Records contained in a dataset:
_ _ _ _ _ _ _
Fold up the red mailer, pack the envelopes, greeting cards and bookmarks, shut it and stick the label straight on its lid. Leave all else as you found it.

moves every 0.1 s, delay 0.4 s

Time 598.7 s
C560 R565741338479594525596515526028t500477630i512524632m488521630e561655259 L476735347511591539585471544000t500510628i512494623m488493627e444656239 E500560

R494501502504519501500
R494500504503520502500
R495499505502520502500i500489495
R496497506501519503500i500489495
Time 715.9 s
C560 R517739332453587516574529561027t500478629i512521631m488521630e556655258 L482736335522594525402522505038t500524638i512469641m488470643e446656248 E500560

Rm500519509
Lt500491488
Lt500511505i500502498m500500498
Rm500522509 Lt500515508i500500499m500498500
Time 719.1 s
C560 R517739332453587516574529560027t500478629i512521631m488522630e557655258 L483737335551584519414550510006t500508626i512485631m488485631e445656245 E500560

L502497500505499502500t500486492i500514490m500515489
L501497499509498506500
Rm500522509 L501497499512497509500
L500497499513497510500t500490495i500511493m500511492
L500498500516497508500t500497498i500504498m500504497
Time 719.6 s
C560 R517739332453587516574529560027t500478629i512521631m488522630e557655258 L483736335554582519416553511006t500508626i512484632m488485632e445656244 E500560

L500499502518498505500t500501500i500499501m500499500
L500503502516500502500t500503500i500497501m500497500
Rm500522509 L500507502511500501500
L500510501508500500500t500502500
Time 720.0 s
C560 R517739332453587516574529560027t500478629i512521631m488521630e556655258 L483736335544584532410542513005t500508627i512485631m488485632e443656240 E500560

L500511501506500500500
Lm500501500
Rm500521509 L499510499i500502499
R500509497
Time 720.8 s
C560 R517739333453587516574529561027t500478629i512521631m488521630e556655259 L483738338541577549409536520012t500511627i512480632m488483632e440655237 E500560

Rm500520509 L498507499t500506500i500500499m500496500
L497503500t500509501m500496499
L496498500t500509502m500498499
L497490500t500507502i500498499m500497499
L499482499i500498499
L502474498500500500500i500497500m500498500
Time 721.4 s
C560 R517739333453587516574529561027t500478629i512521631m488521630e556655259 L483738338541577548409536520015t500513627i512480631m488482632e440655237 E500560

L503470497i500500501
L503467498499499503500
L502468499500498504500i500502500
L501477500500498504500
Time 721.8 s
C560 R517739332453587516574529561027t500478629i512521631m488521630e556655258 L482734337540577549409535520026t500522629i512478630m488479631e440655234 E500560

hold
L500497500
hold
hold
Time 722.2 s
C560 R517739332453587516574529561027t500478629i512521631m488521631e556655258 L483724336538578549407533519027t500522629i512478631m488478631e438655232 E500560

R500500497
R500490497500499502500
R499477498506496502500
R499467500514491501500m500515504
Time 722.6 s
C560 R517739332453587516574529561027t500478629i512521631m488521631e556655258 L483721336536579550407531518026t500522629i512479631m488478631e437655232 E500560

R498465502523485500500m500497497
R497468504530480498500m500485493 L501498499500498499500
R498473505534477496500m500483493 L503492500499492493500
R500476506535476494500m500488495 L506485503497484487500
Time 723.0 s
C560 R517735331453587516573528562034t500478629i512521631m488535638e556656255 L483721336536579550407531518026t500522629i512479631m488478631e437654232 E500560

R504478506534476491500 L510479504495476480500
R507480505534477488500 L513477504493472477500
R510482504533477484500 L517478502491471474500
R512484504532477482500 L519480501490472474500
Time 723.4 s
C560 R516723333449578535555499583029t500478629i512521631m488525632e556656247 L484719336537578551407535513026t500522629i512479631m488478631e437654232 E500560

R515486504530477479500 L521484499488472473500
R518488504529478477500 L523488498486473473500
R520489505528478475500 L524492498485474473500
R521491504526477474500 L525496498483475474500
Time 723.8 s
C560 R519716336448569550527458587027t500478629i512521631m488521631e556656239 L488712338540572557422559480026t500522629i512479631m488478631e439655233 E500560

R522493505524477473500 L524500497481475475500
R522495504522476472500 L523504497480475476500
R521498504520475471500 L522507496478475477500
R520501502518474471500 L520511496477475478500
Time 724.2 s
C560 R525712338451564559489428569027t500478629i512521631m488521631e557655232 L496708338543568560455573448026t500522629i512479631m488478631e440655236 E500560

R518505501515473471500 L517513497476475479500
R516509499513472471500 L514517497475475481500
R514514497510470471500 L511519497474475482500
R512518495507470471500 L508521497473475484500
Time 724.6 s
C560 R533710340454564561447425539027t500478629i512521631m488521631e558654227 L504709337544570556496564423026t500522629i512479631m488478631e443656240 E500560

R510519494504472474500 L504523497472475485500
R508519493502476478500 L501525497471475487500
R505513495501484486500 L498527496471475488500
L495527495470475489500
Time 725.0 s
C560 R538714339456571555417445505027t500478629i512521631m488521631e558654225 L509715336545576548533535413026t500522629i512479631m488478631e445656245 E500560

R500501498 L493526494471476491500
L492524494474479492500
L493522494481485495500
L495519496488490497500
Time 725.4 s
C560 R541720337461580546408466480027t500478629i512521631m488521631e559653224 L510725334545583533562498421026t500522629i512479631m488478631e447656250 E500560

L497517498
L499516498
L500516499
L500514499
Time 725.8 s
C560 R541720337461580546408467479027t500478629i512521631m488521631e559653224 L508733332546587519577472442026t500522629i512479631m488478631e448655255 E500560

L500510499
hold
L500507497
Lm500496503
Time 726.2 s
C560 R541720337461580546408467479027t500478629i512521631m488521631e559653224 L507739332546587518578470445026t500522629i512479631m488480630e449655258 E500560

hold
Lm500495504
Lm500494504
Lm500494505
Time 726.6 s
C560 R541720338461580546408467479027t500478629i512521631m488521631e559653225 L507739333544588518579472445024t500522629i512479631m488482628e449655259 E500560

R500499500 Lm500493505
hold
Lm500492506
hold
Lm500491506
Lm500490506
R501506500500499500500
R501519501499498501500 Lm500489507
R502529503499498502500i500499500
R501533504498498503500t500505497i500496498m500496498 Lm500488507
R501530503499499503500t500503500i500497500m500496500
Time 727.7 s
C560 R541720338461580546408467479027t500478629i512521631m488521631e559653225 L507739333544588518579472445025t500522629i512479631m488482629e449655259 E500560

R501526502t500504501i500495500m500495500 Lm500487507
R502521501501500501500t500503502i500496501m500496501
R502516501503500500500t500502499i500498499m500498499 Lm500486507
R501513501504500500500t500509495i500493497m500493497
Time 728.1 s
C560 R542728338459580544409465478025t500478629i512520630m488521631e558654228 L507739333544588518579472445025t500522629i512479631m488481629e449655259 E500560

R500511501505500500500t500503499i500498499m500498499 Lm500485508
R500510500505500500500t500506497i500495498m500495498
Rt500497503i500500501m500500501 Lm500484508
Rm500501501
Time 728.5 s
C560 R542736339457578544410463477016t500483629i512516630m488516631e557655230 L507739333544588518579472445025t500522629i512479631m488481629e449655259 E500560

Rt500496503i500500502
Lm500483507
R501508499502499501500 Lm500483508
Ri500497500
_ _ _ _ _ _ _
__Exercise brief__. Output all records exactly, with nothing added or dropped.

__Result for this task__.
Fold up the red mailer, pack the envelopes, greeting cards and bookmarks, shut it and stick the label straight on its lid. Leave all else as you found it.

moves every 0.1 s, delay 0.4 s

Time 598.7 s
C560 R565741338479594525596515526028t500477630i512524632m488521630e561655259 L476735347511591539585471544000t500510628i512494623m488493627e444656239 E500560

R494501502504519501500
R494500504503520502500
R495499505502520502500i500489495
R496497506501519503500i500489495
Time 715.9 s
C560 R517739332453587516574529561027t500478629i512521631m488521630e556655258 L482736335522594525402522505038t500524638i512469641m488470643e446656248 E500560

Rm500519509
Lt500491488
Lt500511505i500502498m500500498
Rm500522509 Lt500515508i500500499m500498500
Time 719.1 s
C560 R517739332453587516574529560027t500478629i512521631m488522630e557655258 L483737335551584519414550510006t500508626i512485631m488485631e445656245 E500560

L502497500505499502500t500486492i500514490m500515489
L501497499509498506500
Rm500522509 L501497499512497509500
L500497499513497510500t500490495i500511493m500511492
L500498500516497508500t500497498i500504498m500504497
Time 719.6 s
C560 R517739332453587516574529560027t500478629i512521631m488522630e557655258 L483736335554582519416553511006t500508626i512484632m488485632e445656244 E500560

L500499502518498505500t500501500i500499501m500499500
L500503502516500502500t500503500i500497501m500497500
Rm500522509 L500507502511500501500
L500510501508500500500t500502500
Time 720.0 s
C560 R517739332453587516574529560027t500478629i512521631m488521630e556655258 L483736335544584532410542513005t500508627i512485631m488485632e443656240 E500560

L500511501506500500500
Lm500501500
Rm500521509 L499510499i500502499
R500509497
Time 720.8 s
C560 R517739333453587516574529561027t500478629i512521631m488521630e556655259 L483738338541577549409536520012t500511627i512480632m488483632e440655237 E500560

Rm500520509 L498507499t500506500i500500499m500496500
L497503500t500509501m500496499
L496498500t500509502m500498499
L497490500t500507502i500498499m500497499
L499482499i500498499
L502474498500500500500i500497500m500498500
Time 721.4 s
C560 R517739333453587516574529561027t500478629i512521631m488521630e556655259 L483738338541577548409536520015t500513627i512480631m488482632e440655237 E500560

L503470497i500500501
L503467498499499503500
L502468499500498504500i500502500
L501477500500498504500
Time 721.8 s
C560 R517739332453587516574529561027t500478629i512521631m488521630e556655258 L482734337540577549409535520026t500522629i512478630m488479631e440655234 E500560

hold
L500497500
hold
hold
Time 722.2 s
C560 R517739332453587516574529561027t500478629i512521631m488521631e556655258 L483724336538578549407533519027t500522629i512478631m488478631e438655232 E500560

R500500497
R500490497500499502500
R499477498506496502500
R499467500514491501500m500515504
Time 722.6 s
C560 R517739332453587516574529561027t500478629i512521631m488521631e556655258 L483721336536579550407531518026t500522629i512479631m488478631e437655232 E500560

R498465502523485500500m500497497
R497468504530480498500m500485493 L501498499500498499500
R498473505534477496500m500483493 L503492500499492493500
R500476506535476494500m500488495 L506485503497484487500
Time 723.0 s
C560 R517735331453587516573528562034t500478629i512521631m488535638e556656255 L483721336536579550407531518026t500522629i512479631m488478631e437654232 E500560

R504478506534476491500 L510479504495476480500
R507480505534477488500 L513477504493472477500
R510482504533477484500 L517478502491471474500
R512484504532477482500 L519480501490472474500
Time 723.4 s
C560 R516723333449578535555499583029t500478629i512521631m488525632e556656247 L484719336537578551407535513026t500522629i512479631m488478631e437654232 E500560

R515486504530477479500 L521484499488472473500
R518488504529478477500 L523488498486473473500
R520489505528478475500 L524492498485474473500
R521491504526477474500 L525496498483475474500
Time 723.8 s
C560 R519716336448569550527458587027t500478629i512521631m488521631e556656239 L488712338540572557422559480026t500522629i512479631m488478631e439655233 E500560

R522493505524477473500 L524500497481475475500
R522495504522476472500 L523504497480475476500
R521498504520475471500 L522507496478475477500
R520501502518474471500 L520511496477475478500
Time 724.2 s
C560 R525712338451564559489428569027t500478629i512521631m488521631e557655232 L496708338543568560455573448026t500522629i512479631m488478631e440655236 E500560

R518505501515473471500 L517513497476475479500
R516509499513472471500 L514517497475475481500
R514514497510470471500 L511519497474475482500
R512518495507470471500 L508521497473475484500
Time 724.6 s
C560 R533710340454564561447425539027t500478629i512521631m488521631e558654227 L504709337544570556496564423026t500522629i512479631m488478631e443656240 E500560

R510519494504472474500 L504523497472475485500
R508519493502476478500 L501525497471475487500
R505513495501484486500 L498527496471475488500
L495527495470475489500
Time 725.0 s
C560 R538714339456571555417445505027t500478629i512521631m488521631e558654225 L509715336545576548533535413026t500522629i512479631m488478631e445656245 E500560

R500501498 L493526494471476491500
L492524494474479492500
L493522494481485495500
L495519496488490497500
Time 725.4 s
C560 R541720337461580546408466480027t500478629i512521631m488521631e559653224 L510725334545583533562498421026t500522629i512479631m488478631e447656250 E500560

L497517498
L499516498
L500516499
L500514499
Time 725.8 s
C560 R541720337461580546408467479027t500478629i512521631m488521631e559653224 L508733332546587519577472442026t500522629i512479631m488478631e448655255 E500560

L500510499
hold
L500507497
Lm500496503
Time 726.2 s
C560 R541720337461580546408467479027t500478629i512521631m488521631e559653224 L507739332546587518578470445026t500522629i512479631m488480630e449655258 E500560

hold
Lm500495504
Lm500494504
Lm500494505
Time 726.6 s
C560 R541720338461580546408467479027t500478629i512521631m488521631e559653225 L507739333544588518579472445024t500522629i512479631m488482628e449655259 E500560

R500499500 Lm500493505
hold
Lm500492506
hold
Lm500491506
Lm500490506
R501506500500499500500
R501519501499498501500 Lm500489507
R502529503499498502500i500499500
R501533504498498503500t500505497i500496498m500496498 Lm500488507
R501530503499499503500t500503500i500497500m500496500
Time 727.7 s
C560 R541720338461580546408467479027t500478629i512521631m488521631e559653225 L507739333544588518579472445025t500522629i512479631m488482629e449655259 E500560

R501526502t500504501i500495500m500495500 Lm500487507
R502521501501500501500t500503502i500496501m500496501
R502516501503500500500t500502499i500498499m500498499 Lm500486507
R501513501504500500500t500509495i500493497m500493497
Time 728.1 s
C560 R542728338459580544409465478025t500478629i512520630m488521631e558654228 L507739333544588518579472445025t500522629i512479631m488481629e449655259 E500560

R500511501505500500500t500503499i500498499m500498499 Lm500485508
R500510500505500500500t500506497i500495498m500495498
Rt500497503i500500501m500500501 Lm500484508
Rm500501501
Time 728.5 s
C560 R542736339457578544410463477016t500483629i512516630m488516631e557655230 L507739333544588518579472445025t500522629i512479631m488481629e449655259 E500560

Rt500496503i500500502
Lm500483507
R501508499502499501500 Lm500483508
Ri500497500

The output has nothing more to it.